Hillary Clinton. (Melina Mara/The Washington Post)

The date was Friday, Nov. 13, 2015. That’s when the Supreme Court signaled that it would hear its “first major abortion case since 2007,” in the words of the New York Times. In Whole Woman’s Health v. Cole, the court would be weighing the constitutionality of a Texas law placing tight limits on the operation of abortion clinics. Whereas Texas officials claim the regulations protect women’s health, abortion providers respond that their purpose is close them down. The decision in the case, which was argued last week, would be “the term’s most consequential and legally significant decision,” contended the New York Times.

Again, for emphasis, the high court announced on Nov. 13, 2015, its intent to hear a major abortion case.

Since that date, there have been six Democratic presidential debates, on CBS News, ABC News, NBC News, MSNBC, PBS and CNN. In recent weeks, too, there’s been a smattering of Democratic town hall events on MSNBC and CNN. Border security, the Islamic State, Donald Trump, taxes, guns, INCOME INEQUALITY, heroin, “Bill Clinton’s past transgressions” and many, many other topics.

Last night, Bret Baier parachuted into the race in a first of-the-cycle Fox News town hall event with Hillary Clinton and Sen. Bernie Sanders (I-Vt.). It was a newsworthy event in itself, considering that Clinton had been stiffing the network on interview requests and initially begged off of the town hall. The showdown advanced on the newsworthiness scale when Baier quizzed the candidates on a new topic.

The question posed by Baier to Sanders (and to Clinton, with some slight wording changes) was this: “Can you name a single circumstance at any point in a pregnancy in which you would be okay with abortion being illegal?” As The Post’s Justin Wm. Moyer noted, the candidates gave definitive answers. “I have been on record in favor of a late pregnancy regulation that would have exceptions for the life and health of the mother,” said Clinton. “I object to the recent effort in Congress to pass a law saying after 20 weeks, you know, no such exceptions, because although these are rare, Bret, they sometimes arise in the most complex, difficult medical situation.” Media Matters ripped Baier for the wording of the question.

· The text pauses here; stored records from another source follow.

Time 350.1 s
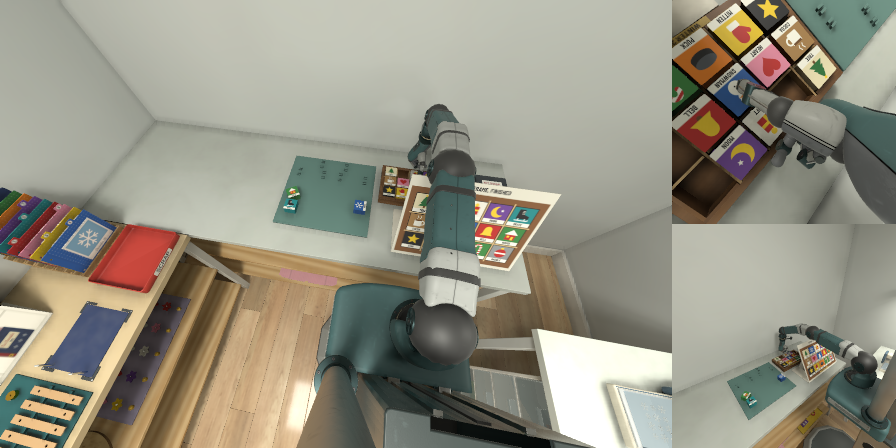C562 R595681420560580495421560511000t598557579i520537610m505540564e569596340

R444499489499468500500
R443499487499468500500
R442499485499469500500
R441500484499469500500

Ilyse Hogue, president of NARAL Pro-Choice America, tweeted a concern about the question:

Fair enough, but: Fox News did end an inquiry drought of sorts for these Democratic candidates. James Owens, states communications director for NARAL Pro-Choice America, confirms that Baier’s inquiry was the first time the Democratic candidates have been asked about abortion in a debate or forum. And considering that TV networks behave like lemmings — constantly seeking to follow up on the reporting of their competitors — there’s a good chance that the candidates will face more abortion-related questions at upcoming events.

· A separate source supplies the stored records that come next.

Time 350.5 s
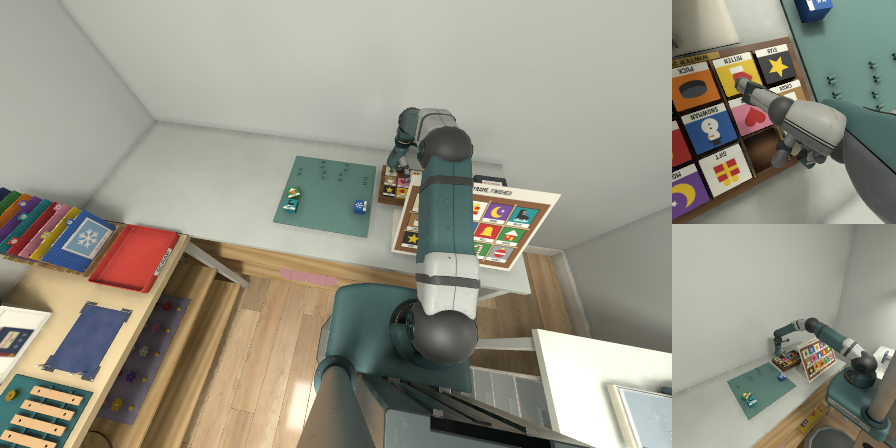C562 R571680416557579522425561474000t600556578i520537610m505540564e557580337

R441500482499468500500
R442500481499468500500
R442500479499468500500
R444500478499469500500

Does all this mean that Fox News has a monopoly on good debate questions? Heck no. Just look at the its record since August on climate change inquiries. Network host Bill Hemmer, for instance, posed this dud in the Aug. 6 undercard debate: “Senator Lindsey Graham, you worked with Democrats and President Obama when it came to climate change, something you know is extremely unpopular with conservative Republicans. How can they trust you based on that record?” In fairness to Fox News, its peers haven’t infused the debate schedule with searing climate-related repartee, either.

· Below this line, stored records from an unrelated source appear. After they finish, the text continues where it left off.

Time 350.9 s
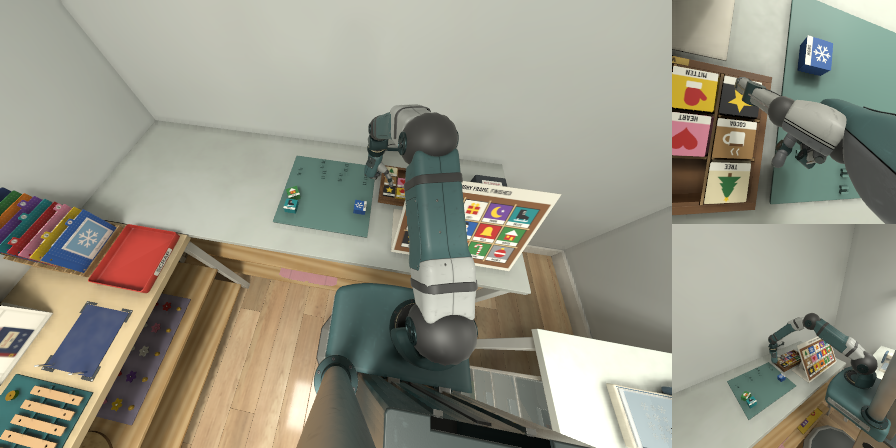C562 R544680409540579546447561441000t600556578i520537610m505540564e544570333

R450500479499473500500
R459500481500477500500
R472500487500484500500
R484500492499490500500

A vast place, the world kicks up a lot of issues for the networks to address. When a bunch of them overlook a key matter, leave it to a competitor to fill the void. Fox News and Baier have been campaigning to host a full-on Democratic debate. Face it, Debbie Wasserman Schultz: Last night’s proceedings — vigorous, expertly produced and topically robust — undercut all the excuses for continuing to sideline the No. 1 cable news outfit.